As Jackie leaves for the hospital, stalker Eddie creeps ups behind her and slips into the bar. He spends the whole day there, drinking and talking to Kevin, who is none the wiser that his new patron has been having an affair with his wife for over a year. Eddie gets to hear about how amazing it is to be married to Jackie, who comes home after an overnight shift and asks Kevin what he wants for breakfast, and he even gets to see the ring Kevin bought Jacks. You can tell he’s always on the verge of saying something, but instead he just continues to drink and ignore her phone calls. Poor Eddie.

Jackie’s calling because she’s spending her first day without Eddie, and the trick he showed her to fool the Pill-O-Matrix isn’t working. That means she’s sober. On a day that seems to be pushing her to use.

First of all, Mr. Lederman is still in a coma from the overdose Zoey gave him last week. Zoey is depressed and showing her grief by wearing gray scrubs. Everyone tries to persuade her to switch back to her regular pink-with-bunnies wardrobe and, with hope, back to her cheery disposition.

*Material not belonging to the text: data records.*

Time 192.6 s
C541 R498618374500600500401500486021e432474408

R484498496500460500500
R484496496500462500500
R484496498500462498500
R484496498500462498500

Zoey just wants Lederman to wake up. Though when he does, the surly film critic comes back singing the praises of "Showgirls," and Zoey’s reaction is, “I broke him.” Ah, Zoey. I’m going to miss you until next season.

Akalitus wants an official report on what happened to Lederman. Luckily for the nurses (and unluckily for her),  Akalitus gets stuck in the elevator for the entire episode. She cleans off gum, plays with her dress and imagines her interview by David Letterman.  Between this and her Tasering herself earlier in the season, I’d be surprised if Akalitus ever uses the elevator again.

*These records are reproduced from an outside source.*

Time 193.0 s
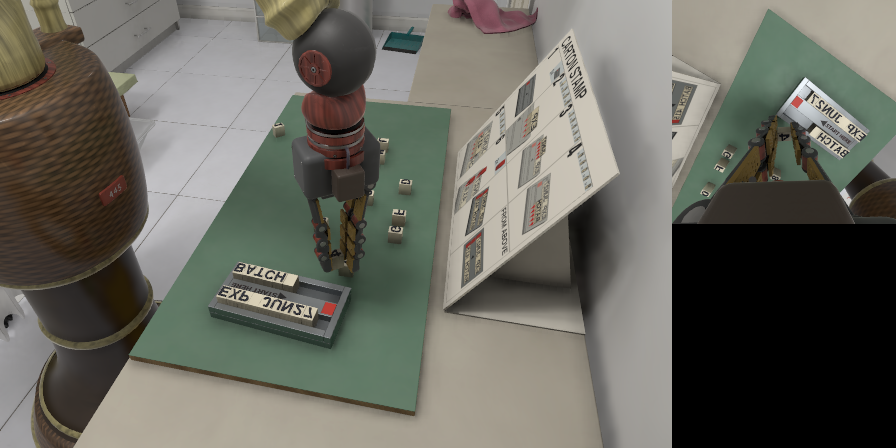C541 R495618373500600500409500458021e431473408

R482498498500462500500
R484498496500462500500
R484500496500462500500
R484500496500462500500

Jackie continues to fend off the romantic advances of Dr. Cooper. Coop deduces that Jackie broke her own finger in an attempt to spend time with him. Get close enough for that infamous kiss. Of course, when Jackie hears this theory, she calls Coop an idiot and … kisses him again? I’ll have to trust Jackie on this one. I have no idea what she’s trying to do with Coop. Maybe she has a master plan on keeping him confused and chasing her around. Or maybe she’s just looking for a replacement for Eddie. You never know with Jacks.

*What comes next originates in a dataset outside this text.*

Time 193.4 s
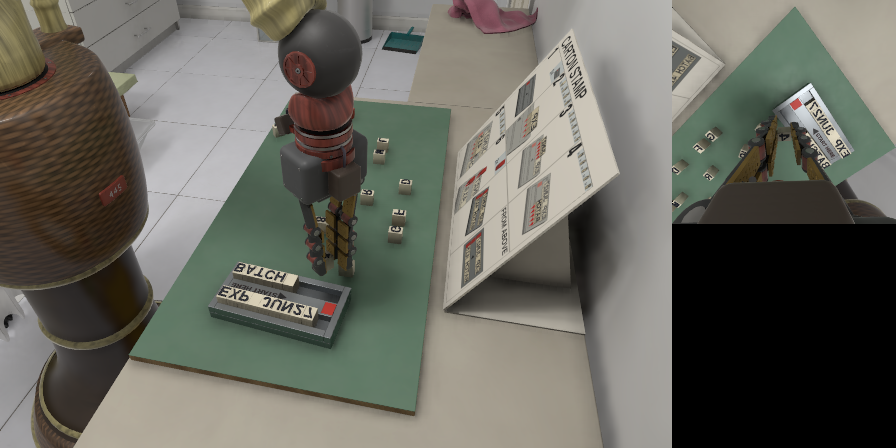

In the background off all this, Dr. O’Hara has somehow managed to get her comatose mother transferred from London to New York and admitted to All Saints as a Jane Doe. Yeah, they must have purposefully given this story less time, so no one would have the opportunity to ask how any of that is possible. When her mother is brought to the hospital, Dr. O’Hara is desperate for Jackie’s moral support (and immoral fixing of records), but Jackie has too much going on. And seriously, smuggling a critical patient across the Atlantic is a little basic for Jackie. Call her when you have something a little bigger.

At the end of the day, Eddie shows up, drunk off Kevin’s beer and whiskey. He has his disgruntled-fired-employee moment near the nurses’ station while Jackie desperately tries to get him to leave. Before he goes, he leans in to whisper to her that he’s seen the bar and met her husband, which sends Jackie over the edge. She grabs three containers of morphine out of the Pill-O-Matrix (using her own sign-in) and downs them in an empty examination room. As she slowly drifts into another state of consciousness, she notices a rat running across the light fixture. That’s right. Last week we got the cliffhanger of Eddie watching Jackie and family through the window of the bar, this week we get a rat in the light. Doesn’t seem to carry the same weight.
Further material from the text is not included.